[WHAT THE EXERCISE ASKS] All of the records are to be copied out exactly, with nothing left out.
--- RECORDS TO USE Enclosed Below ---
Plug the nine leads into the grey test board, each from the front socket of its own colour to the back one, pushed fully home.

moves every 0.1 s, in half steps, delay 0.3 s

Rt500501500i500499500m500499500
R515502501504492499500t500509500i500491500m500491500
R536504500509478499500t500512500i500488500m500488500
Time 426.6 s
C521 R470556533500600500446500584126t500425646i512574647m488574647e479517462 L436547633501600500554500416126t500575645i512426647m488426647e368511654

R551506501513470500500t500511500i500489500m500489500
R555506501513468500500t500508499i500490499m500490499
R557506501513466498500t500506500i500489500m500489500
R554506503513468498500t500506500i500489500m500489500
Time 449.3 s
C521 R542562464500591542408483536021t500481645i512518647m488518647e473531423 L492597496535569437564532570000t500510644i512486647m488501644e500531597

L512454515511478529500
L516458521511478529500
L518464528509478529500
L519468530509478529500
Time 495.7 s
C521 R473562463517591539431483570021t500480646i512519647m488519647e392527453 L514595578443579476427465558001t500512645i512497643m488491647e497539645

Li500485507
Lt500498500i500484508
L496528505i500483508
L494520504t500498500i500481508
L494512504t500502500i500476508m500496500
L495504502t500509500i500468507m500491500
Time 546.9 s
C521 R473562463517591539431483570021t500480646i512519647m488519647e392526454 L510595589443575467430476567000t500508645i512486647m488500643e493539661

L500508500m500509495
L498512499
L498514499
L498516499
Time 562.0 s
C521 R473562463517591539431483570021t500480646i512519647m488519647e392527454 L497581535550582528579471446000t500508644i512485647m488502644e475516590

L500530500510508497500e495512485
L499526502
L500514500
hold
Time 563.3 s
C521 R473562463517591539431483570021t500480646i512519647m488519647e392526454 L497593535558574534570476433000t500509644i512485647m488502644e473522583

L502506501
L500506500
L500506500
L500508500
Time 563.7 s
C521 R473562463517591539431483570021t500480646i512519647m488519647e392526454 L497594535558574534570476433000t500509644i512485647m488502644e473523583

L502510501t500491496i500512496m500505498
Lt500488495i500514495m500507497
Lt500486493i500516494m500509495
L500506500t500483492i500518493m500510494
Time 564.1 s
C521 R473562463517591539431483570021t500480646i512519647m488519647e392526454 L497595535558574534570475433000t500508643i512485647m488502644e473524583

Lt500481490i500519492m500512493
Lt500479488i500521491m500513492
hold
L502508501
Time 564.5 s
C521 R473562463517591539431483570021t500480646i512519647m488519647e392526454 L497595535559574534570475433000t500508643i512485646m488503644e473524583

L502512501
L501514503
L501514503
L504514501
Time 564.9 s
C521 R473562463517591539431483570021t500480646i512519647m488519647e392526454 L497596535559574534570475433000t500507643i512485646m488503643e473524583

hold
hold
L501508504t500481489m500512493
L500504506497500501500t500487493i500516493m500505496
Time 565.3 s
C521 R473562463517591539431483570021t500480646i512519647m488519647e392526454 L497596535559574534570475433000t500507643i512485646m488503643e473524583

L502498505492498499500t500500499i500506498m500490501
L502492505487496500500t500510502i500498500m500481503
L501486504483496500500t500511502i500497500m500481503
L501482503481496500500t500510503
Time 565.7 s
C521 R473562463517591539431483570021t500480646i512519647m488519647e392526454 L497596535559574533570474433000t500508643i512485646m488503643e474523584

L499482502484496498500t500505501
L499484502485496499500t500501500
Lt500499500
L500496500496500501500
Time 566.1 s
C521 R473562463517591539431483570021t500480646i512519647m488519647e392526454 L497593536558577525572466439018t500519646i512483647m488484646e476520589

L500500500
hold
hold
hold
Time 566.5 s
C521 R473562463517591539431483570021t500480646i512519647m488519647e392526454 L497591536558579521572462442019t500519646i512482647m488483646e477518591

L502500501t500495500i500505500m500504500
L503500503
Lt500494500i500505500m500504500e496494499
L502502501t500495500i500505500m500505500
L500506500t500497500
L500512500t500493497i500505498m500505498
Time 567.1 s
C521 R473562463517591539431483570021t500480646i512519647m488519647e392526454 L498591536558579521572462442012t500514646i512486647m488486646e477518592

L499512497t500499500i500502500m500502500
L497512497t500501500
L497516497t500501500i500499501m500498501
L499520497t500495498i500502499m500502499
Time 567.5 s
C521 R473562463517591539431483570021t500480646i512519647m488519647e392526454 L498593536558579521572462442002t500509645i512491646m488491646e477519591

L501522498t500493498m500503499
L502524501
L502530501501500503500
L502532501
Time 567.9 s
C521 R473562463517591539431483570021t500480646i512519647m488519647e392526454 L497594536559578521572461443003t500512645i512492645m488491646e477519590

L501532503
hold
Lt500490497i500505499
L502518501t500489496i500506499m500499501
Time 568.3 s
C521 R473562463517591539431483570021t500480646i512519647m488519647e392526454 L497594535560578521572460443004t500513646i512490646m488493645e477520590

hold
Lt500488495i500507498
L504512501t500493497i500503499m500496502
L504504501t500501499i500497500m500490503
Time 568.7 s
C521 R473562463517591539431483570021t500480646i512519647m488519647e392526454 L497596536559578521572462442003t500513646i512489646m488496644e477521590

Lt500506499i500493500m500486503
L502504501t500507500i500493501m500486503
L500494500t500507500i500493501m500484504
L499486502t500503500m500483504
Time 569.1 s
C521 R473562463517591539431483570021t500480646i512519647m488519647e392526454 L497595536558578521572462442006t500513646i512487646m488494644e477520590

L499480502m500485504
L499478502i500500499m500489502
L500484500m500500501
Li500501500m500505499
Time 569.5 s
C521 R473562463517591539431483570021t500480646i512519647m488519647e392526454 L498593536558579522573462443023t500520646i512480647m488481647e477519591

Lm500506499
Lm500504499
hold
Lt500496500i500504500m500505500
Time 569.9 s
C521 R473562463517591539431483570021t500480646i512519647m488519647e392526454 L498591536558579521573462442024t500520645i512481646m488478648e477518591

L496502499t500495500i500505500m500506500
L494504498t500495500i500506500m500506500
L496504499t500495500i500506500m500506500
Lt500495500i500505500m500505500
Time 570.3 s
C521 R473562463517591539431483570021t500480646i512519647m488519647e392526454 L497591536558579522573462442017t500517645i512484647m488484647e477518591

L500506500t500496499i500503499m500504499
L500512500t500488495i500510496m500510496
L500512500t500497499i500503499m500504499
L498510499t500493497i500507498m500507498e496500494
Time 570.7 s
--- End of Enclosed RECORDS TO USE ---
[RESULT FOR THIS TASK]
Plug the nine leads into the grey test board, each from the front socket of its own colour to the back one, pushed fully home.

moves every 0.1 s, in half steps, delay 0.3 s

Rt500501500i500499500m500499500
R515502501504492499500t500509500i500491500m500491500
R536504500509478499500t500512500i500488500m500488500
Time 426.6 s
C521 R470556533500600500446500584126t500425646i512574647m488574647e479517462 L436547633501600500554500416126t500575645i512426647m488426647e368511654

R551506501513470500500t500511500i500489500m500489500
R555506501513468500500t500508499i500490499m500490499
R557506501513466498500t500506500i500489500m500489500
R554506503513468498500t500506500i500489500m500489500
Time 449.3 s
C521 R542562464500591542408483536021t500481645i512518647m488518647e473531423 L492597496535569437564532570000t500510644i512486647m488501644e500531597

L512454515511478529500
L516458521511478529500
L518464528509478529500
L519468530509478529500
Time 495.7 s
C521 R473562463517591539431483570021t500480646i512519647m488519647e392527453 L514595578443579476427465558001t500512645i512497643m488491647e497539645

Li500485507
Lt500498500i500484508
L496528505i500483508
L494520504t500498500i500481508
L494512504t500502500i500476508m500496500
L495504502t500509500i500468507m500491500
Time 546.9 s
C521 R473562463517591539431483570021t500480646i512519647m488519647e392526454 L510595589443575467430476567000t500508645i512486647m488500643e493539661

L500508500m500509495
L498512499
L498514499
L498516499
Time 562.0 s
C521 R473562463517591539431483570021t500480646i512519647m488519647e392527454 L497581535550582528579471446000t500508644i512485647m488502644e475516590

L500530500510508497500e495512485
L499526502
L500514500
hold
Time 563.3 s
C521 R473562463517591539431483570021t500480646i512519647m488519647e392526454 L497593535558574534570476433000t500509644i512485647m488502644e473522583

L502506501
L500506500
L500506500
L500508500
Time 563.7 s
C521 R473562463517591539431483570021t500480646i512519647m488519647e392526454 L497594535558574534570476433000t500509644i512485647m488502644e473523583

L502510501t500491496i500512496m500505498
Lt500488495i500514495m500507497
Lt500486493i500516494m500509495
L500506500t500483492i500518493m500510494
Time 564.1 s
C521 R473562463517591539431483570021t500480646i512519647m488519647e392526454 L497595535558574534570475433000t500508643i512485647m488502644e473524583

Lt500481490i500519492m500512493
Lt500479488i500521491m500513492
hold
L502508501
Time 564.5 s
C521 R473562463517591539431483570021t500480646i512519647m488519647e392526454 L497595535559574534570475433000t500508643i512485646m488503644e473524583

L502512501
L501514503
L501514503
L504514501
Time 564.9 s
C521 R473562463517591539431483570021t500480646i512519647m488519647e392526454 L497596535559574534570475433000t500507643i512485646m488503643e473524583

hold
hold
L501508504t500481489m500512493
L500504506497500501500t500487493i500516493m500505496
Time 565.3 s
C521 R473562463517591539431483570021t500480646i512519647m488519647e392526454 L497596535559574534570475433000t500507643i512485646m488503643e473524583

L502498505492498499500t500500499i500506498m500490501
L502492505487496500500t500510502i500498500m500481503
L501486504483496500500t500511502i500497500m500481503
L501482503481496500500t500510503
Time 565.7 s
C521 R473562463517591539431483570021t500480646i512519647m488519647e392526454 L497596535559574533570474433000t500508643i512485646m488503643e474523584

L499482502484496498500t500505501
L499484502485496499500t500501500
Lt500499500
L500496500496500501500
Time 566.1 s
C521 R473562463517591539431483570021t500480646i512519647m488519647e392526454 L497593536558577525572466439018t500519646i512483647m488484646e476520589

L500500500
hold
hold
hold
Time 566.5 s
C521 R473562463517591539431483570021t500480646i512519647m488519647e392526454 L497591536558579521572462442019t500519646i512482647m488483646e477518591

L502500501t500495500i500505500m500504500
L503500503
Lt500494500i500505500m500504500e496494499
L502502501t500495500i500505500m500505500
L500506500t500497500
L500512500t500493497i500505498m500505498
Time 567.1 s
C521 R473562463517591539431483570021t500480646i512519647m488519647e392526454 L498591536558579521572462442012t500514646i512486647m488486646e477518592

L499512497t500499500i500502500m500502500
L497512497t500501500
L497516497t500501500i500499501m500498501
L499520497t500495498i500502499m500502499
Time 567.5 s
C521 R473562463517591539431483570021t500480646i512519647m488519647e392526454 L498593536558579521572462442002t500509645i512491646m488491646e477519591

L501522498t500493498m500503499
L502524501
L502530501501500503500
L502532501
Time 567.9 s
C521 R473562463517591539431483570021t500480646i512519647m488519647e392526454 L497594536559578521572461443003t500512645i512492645m488491646e477519590

L501532503
hold
Lt500490497i500505499
L502518501t500489496i500506499m500499501
Time 568.3 s
C521 R473562463517591539431483570021t500480646i512519647m488519647e392526454 L497594535560578521572460443004t500513646i512490646m488493645e477520590

hold
Lt500488495i500507498
L504512501t500493497i500503499m500496502
L504504501t500501499i500497500m500490503
Time 568.7 s
C521 R473562463517591539431483570021t500480646i512519647m488519647e392526454 L497596536559578521572462442003t500513646i512489646m488496644e477521590

Lt500506499i500493500m500486503
L502504501t500507500i500493501m500486503
L500494500t500507500i500493501m500484504
L499486502t500503500m500483504
Time 569.1 s
C521 R473562463517591539431483570021t500480646i512519647m488519647e392526454 L497595536558578521572462442006t500513646i512487646m488494644e477520590

L499480502m500485504
L499478502i500500499m500489502
L500484500m500500501
Li500501500m500505499
Time 569.5 s
C521 R473562463517591539431483570021t500480646i512519647m488519647e392526454 L498593536558579522573462443023t500520646i512480647m488481647e477519591

Lm500506499
Lm500504499
hold
Lt500496500i500504500m500505500
Time 569.9 s
C521 R473562463517591539431483570021t500480646i512519647m488519647e392526454 L498591536558579521573462442024t500520645i512481646m488478648e477518591

L496502499t500495500i500505500m500506500
L494504498t500495500i500506500m500506500
L496504499t500495500i500506500m500506500
Lt500495500i500505500m500505500
Time 570.3 s
C521 R473562463517591539431483570021t500480646i512519647m488519647e392526454 L497591536558579522573462442017t500517645i512484647m488484647e477518591

L500506500t500496499i500503499m500504499
L500512500t500488495i500510496m500510496
L500512500t500497499i500503499m500504499
L498510499t500493497i500507498m500507498e496500494
Time 570.7 s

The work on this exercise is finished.